Two of the buttons are safe to press and one (discard) is very dangerous. What you are used to on Windows aside, I don't think it's great to put the dangerous button in the middle. Such a danger sandwich increases the likelihood that you miss a safe button and hit discard. Seeing a trash can first should wake you up, no? :p
One thing that is interesting is the danger button has a white trash can, while the cancel button uses red. In this dialog, cancel is actually a safe action, so we should probably emphasis the trash can danger more.
FWIW, OS X, Gnome (a Unix desktop environment), and others use guidelines where the cancel button is put leftmost. The reasoning being that, reading left to right, is that button will get more and first attention. Spine doesn't do that, though I think a cancel, save, discard button order could make sense (but of course still would not match Windows).
I personally think the examples you have shown are terrible. Not because of button order, but because Yes / No requires the user to read and understand the question very carefully. Save / Do Not Save is also not great because putting the word "save" on a button that discards all your work is not a good idea.

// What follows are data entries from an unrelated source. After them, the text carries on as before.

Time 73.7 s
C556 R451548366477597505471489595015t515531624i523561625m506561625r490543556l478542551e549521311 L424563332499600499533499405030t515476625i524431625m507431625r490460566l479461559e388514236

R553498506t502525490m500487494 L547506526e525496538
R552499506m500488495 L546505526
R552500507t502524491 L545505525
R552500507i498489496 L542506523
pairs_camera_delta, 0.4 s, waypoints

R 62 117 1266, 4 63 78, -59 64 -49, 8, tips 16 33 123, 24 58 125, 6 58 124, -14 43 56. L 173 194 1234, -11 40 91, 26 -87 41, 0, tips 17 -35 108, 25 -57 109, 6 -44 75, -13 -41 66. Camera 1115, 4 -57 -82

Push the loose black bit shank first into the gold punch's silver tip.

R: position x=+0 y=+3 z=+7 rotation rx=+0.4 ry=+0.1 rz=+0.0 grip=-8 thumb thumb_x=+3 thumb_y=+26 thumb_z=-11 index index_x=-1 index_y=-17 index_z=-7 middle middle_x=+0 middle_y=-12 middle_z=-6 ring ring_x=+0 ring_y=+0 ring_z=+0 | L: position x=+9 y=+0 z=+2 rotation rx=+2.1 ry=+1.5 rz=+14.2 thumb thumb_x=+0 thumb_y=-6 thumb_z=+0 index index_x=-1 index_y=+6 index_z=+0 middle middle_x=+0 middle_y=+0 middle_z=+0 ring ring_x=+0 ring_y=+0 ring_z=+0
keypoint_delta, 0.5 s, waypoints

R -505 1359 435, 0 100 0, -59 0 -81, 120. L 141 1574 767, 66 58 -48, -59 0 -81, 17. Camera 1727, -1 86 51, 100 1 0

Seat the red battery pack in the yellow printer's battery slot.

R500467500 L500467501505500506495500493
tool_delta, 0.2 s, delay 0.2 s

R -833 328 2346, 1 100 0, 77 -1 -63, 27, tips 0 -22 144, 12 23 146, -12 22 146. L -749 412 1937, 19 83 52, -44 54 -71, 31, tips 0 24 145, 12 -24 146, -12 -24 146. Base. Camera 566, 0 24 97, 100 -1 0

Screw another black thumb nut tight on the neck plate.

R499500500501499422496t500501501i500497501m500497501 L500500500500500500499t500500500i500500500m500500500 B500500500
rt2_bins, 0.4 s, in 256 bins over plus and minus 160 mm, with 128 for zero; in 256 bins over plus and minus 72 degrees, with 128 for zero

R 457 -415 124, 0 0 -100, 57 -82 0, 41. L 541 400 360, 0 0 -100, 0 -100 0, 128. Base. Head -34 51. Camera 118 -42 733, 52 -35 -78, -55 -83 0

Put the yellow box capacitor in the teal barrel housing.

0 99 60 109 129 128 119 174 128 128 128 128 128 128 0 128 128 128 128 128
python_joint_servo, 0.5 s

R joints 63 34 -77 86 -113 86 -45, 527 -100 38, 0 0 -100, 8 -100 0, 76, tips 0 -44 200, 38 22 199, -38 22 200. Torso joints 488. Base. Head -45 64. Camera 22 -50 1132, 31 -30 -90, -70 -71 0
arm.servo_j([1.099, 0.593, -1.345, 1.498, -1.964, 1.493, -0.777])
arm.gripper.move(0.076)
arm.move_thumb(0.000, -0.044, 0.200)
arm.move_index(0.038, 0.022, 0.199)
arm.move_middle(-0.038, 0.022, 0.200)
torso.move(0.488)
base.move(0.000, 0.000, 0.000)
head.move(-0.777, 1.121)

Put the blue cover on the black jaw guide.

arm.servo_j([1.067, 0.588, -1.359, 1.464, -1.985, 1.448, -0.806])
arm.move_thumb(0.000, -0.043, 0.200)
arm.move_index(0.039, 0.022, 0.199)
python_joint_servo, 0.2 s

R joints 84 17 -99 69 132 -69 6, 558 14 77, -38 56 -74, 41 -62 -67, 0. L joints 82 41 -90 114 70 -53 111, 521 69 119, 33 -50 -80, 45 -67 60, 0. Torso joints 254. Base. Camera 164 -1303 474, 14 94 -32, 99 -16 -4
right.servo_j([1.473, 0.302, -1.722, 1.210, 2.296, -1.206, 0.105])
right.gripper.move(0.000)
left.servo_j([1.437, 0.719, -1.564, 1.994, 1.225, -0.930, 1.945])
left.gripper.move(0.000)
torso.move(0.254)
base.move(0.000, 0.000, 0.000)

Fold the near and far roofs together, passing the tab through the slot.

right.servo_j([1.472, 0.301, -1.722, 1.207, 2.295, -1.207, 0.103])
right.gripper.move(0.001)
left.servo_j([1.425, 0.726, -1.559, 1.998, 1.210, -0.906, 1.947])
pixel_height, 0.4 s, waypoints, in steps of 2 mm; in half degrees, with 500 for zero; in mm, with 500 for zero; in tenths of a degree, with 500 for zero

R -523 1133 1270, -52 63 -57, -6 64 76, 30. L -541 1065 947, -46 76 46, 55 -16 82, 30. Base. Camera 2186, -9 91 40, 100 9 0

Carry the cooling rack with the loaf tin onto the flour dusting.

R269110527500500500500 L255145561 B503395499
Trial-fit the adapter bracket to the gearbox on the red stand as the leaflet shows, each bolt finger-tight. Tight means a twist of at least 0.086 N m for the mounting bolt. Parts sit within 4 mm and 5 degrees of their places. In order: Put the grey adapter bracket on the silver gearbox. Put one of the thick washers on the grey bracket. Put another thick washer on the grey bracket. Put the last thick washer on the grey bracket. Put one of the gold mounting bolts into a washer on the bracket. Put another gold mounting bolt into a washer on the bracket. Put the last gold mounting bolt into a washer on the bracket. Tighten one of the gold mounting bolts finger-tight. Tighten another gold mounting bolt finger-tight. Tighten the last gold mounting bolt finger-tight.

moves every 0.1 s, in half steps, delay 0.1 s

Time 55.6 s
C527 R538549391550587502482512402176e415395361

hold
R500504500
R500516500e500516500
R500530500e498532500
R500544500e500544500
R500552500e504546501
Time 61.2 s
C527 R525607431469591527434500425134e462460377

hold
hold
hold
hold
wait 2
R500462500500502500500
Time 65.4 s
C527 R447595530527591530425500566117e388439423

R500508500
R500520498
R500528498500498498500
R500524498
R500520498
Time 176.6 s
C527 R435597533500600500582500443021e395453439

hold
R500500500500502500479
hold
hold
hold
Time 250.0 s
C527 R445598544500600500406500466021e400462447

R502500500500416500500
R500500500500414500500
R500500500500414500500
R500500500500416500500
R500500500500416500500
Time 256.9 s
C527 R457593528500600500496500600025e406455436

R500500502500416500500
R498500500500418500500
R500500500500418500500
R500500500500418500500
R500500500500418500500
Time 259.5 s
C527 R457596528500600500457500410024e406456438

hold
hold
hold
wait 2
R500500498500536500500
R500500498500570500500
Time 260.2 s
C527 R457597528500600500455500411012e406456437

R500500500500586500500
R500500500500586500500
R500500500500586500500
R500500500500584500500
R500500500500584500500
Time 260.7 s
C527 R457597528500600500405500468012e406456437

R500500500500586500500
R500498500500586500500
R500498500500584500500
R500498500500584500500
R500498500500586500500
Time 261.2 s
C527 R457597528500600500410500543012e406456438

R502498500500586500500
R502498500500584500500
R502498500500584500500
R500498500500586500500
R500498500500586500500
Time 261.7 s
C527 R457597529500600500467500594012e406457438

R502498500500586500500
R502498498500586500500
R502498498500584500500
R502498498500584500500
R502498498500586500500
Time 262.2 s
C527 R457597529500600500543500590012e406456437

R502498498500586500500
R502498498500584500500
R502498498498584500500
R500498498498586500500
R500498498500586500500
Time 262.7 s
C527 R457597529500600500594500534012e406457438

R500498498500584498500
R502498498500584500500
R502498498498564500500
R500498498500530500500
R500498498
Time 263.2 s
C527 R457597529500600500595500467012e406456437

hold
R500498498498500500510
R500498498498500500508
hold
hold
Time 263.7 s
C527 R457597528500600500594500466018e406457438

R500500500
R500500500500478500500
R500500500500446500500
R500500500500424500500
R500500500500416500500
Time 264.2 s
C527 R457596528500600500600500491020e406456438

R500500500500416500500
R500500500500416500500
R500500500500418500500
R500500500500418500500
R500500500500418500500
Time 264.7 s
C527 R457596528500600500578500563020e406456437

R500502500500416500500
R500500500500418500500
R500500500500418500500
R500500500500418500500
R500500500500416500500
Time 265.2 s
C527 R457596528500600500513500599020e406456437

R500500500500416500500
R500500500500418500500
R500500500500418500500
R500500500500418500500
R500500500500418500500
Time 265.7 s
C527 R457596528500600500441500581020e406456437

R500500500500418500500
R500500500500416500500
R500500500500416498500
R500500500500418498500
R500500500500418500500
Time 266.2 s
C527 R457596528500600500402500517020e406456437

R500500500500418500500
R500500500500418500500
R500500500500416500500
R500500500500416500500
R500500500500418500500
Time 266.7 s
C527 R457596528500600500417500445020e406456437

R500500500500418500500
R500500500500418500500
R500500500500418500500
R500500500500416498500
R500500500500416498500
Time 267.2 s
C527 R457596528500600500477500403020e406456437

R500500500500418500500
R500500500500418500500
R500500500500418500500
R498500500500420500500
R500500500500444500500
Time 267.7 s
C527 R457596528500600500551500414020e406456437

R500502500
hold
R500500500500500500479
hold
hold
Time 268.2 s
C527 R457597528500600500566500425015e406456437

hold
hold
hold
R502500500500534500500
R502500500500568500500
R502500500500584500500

Interestingly, Windows guidelines are OK or Yes, No, Cancel, Apply, Help. I wonder why they like Apply right of Cancel.
I know you are used to Windows, so the various guidelines or any amount of good reasoning isn't going to change which button you go for instinctively. Changing the button order would probably cause catastrophes for Spine users who are used to it though. The best we could do is leave it as is and make it configurable. Gnome has a setting for an alternate button order, so it is not unprecedented.